Re: Solving x^2+n*y^2=a without factoring positive $n$?

[Bill Allombert <Bill.Allombert@math.u-bordeaux.fr>]

On Fri, Nov 29, 2019 at 06:19:46PM +0100, Bill Allombert wrote:
> On Fri, Nov 29, 2019 at 06:29:36PM +0200, Georgi Guninski wrote:
> > > Sorry, I mean quadratic in log(n).
> > 
> > Are you sure you can bound the complexity only with n
> > without a?
> 
> I said, if the factorisation of a is given.
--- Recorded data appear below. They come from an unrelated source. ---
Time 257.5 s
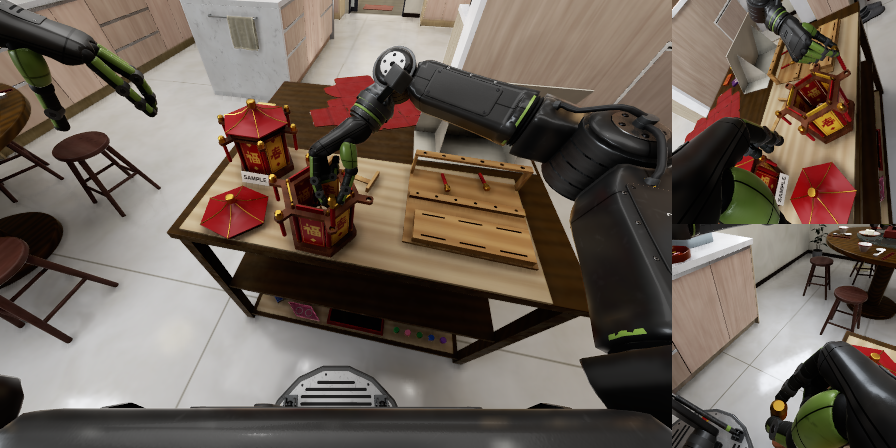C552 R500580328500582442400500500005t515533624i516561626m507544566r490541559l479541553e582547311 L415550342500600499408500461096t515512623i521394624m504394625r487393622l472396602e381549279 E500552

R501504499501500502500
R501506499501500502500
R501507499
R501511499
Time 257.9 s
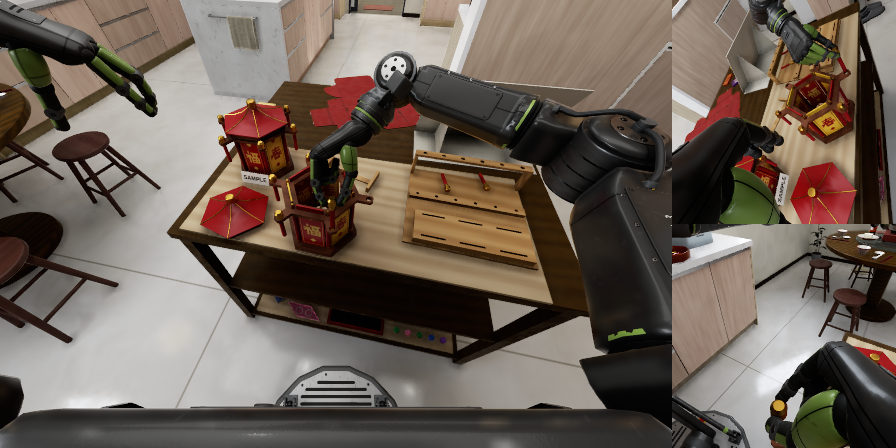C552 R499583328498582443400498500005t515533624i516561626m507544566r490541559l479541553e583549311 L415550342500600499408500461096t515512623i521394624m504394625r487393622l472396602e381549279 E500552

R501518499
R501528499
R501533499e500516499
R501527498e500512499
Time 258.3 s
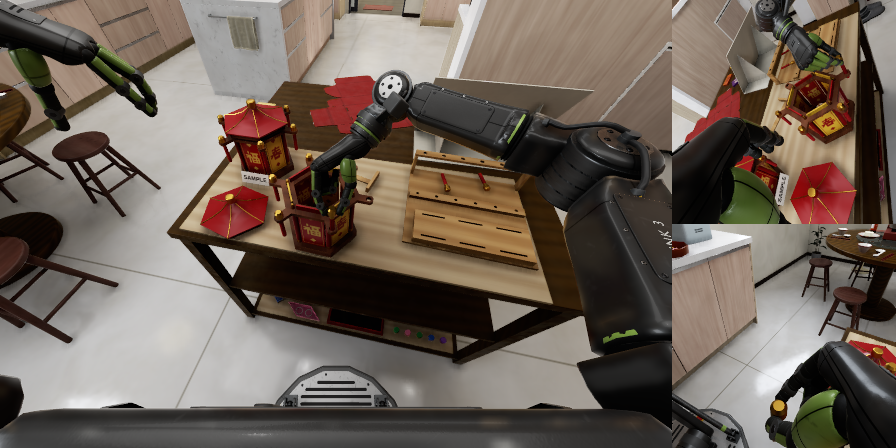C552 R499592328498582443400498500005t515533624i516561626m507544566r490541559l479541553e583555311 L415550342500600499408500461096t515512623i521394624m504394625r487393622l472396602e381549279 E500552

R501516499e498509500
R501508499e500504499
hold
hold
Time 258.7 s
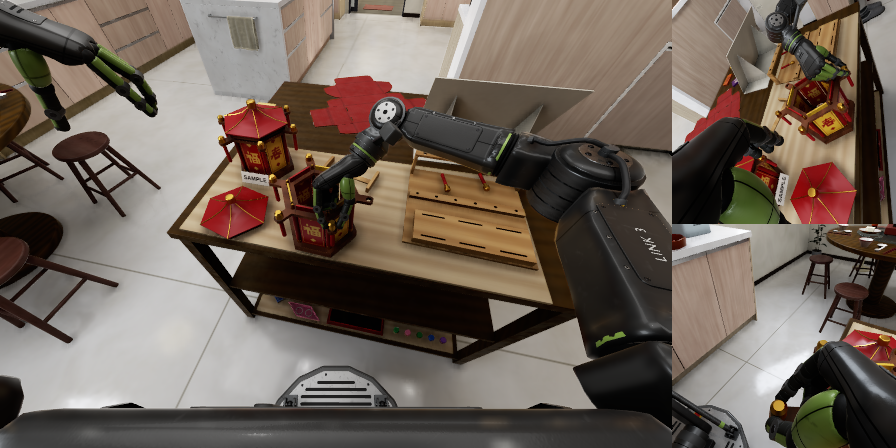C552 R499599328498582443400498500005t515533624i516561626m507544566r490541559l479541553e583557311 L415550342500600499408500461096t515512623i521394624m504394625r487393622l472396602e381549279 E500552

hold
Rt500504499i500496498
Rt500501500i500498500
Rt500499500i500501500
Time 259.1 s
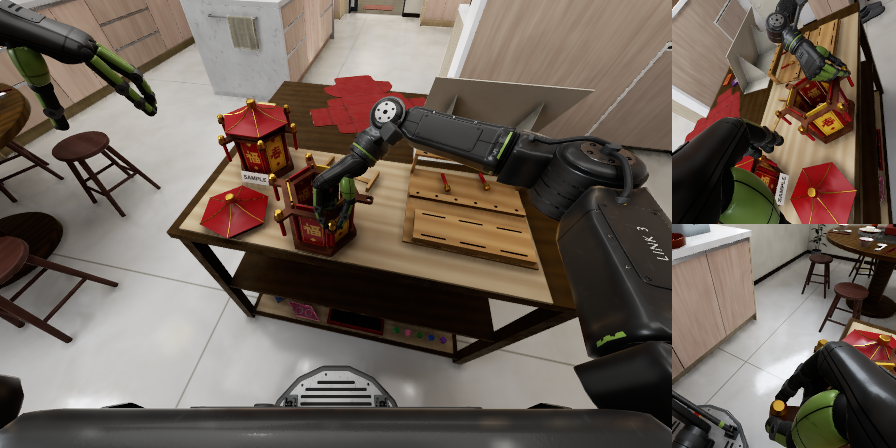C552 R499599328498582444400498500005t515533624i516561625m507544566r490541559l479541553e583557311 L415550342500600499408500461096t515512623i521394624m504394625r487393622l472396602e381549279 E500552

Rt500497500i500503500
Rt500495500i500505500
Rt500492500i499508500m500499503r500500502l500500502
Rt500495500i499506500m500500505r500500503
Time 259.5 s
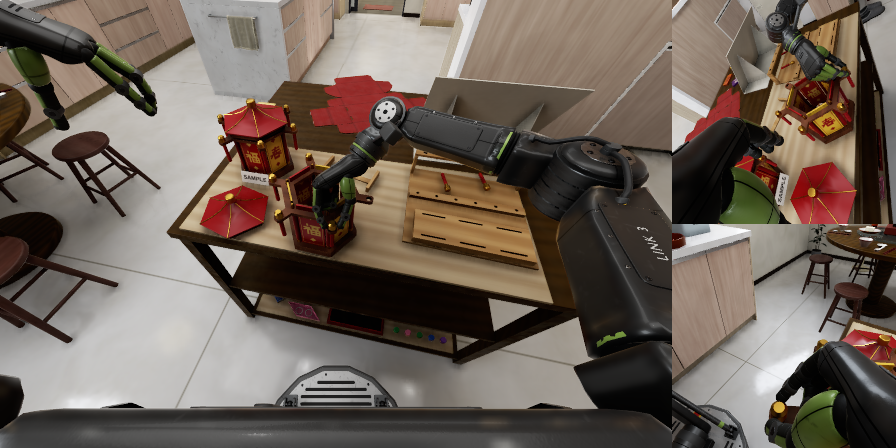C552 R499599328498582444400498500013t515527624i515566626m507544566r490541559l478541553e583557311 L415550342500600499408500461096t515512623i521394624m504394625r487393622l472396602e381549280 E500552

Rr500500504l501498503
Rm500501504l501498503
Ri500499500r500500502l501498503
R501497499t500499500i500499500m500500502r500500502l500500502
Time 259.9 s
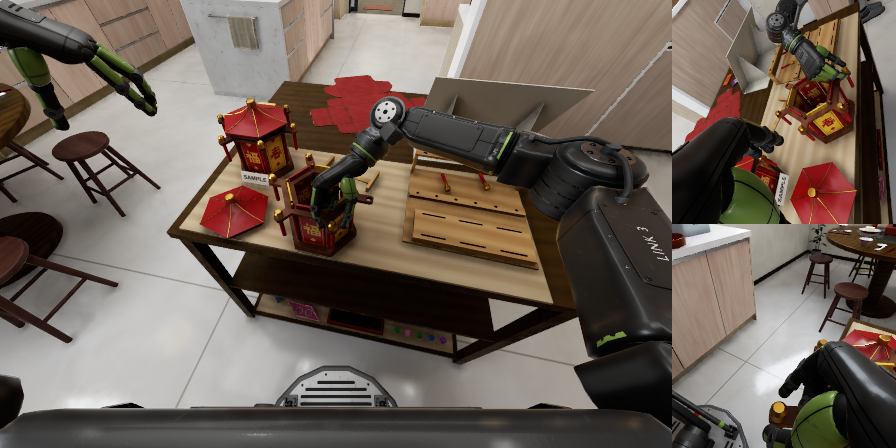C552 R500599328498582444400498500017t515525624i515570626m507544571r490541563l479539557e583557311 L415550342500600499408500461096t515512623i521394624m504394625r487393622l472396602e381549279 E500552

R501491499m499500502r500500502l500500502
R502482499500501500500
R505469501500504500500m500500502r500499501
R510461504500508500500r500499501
If a has k primes factors
> the cost will be about O~(2^k*log(max(P,n))^2) when P is the largest of
> the prime factors.
> Note that there might be up to O(2^k) solutions.

This is an example (with four solutions):

setrand(1)
P=randomprime(2^128);Q=randomprime(2^128);N=P*Q
vN=sqrtint(N);until(ispseudoprime(p),p=random(vN)^2+random(vN)^2*N);p
vN=sqrtint(N);until(ispseudoprime(q),q=random(vN)^2+random(vN)^2*N);q
qfbsolve(Qfb(1,0,N),[p,1;q,1])
##
  ***   last result computed in 0 ms.

Cheers,
Bill.